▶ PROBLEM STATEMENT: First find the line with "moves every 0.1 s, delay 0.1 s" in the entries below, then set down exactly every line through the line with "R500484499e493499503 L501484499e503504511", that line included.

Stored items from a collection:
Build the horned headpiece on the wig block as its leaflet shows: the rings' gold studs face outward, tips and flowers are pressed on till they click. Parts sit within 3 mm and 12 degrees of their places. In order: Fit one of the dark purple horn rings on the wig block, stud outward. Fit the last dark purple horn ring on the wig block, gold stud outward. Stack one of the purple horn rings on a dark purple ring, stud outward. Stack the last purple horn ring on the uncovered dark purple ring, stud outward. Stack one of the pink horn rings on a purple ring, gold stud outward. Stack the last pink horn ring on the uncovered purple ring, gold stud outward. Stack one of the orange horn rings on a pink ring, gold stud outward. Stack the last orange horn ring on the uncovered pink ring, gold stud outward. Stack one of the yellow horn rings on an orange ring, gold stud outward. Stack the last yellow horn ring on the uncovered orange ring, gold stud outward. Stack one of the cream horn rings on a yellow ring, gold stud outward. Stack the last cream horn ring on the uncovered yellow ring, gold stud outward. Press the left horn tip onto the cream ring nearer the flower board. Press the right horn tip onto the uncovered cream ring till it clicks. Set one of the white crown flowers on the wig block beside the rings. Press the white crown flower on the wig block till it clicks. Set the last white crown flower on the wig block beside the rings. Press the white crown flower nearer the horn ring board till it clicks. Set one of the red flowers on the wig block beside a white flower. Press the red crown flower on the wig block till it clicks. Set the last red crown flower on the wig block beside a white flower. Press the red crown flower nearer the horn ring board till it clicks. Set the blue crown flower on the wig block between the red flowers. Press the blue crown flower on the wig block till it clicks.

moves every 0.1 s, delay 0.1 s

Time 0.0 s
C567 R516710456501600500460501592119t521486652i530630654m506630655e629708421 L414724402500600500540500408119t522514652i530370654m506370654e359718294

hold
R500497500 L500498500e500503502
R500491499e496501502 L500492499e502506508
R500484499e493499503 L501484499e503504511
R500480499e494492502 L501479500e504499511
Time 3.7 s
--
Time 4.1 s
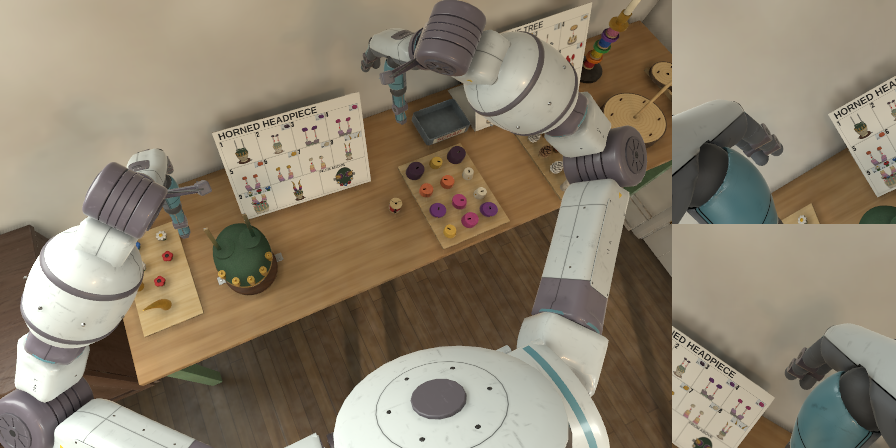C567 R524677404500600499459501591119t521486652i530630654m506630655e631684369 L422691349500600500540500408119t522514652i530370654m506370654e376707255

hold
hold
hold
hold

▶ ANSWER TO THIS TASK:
moves every 0.1 s, delay 0.1 s

Time 0.0 s
C567 R516710456501600500460501592119t521486652i530630654m506630655e629708421 L414724402500600500540500408119t522514652i530370654m506370654e359718294

hold
R500497500 L500498500e500503502
R500491499e496501502 L500492499e502506508
R500484499e493499503 L501484499e503504511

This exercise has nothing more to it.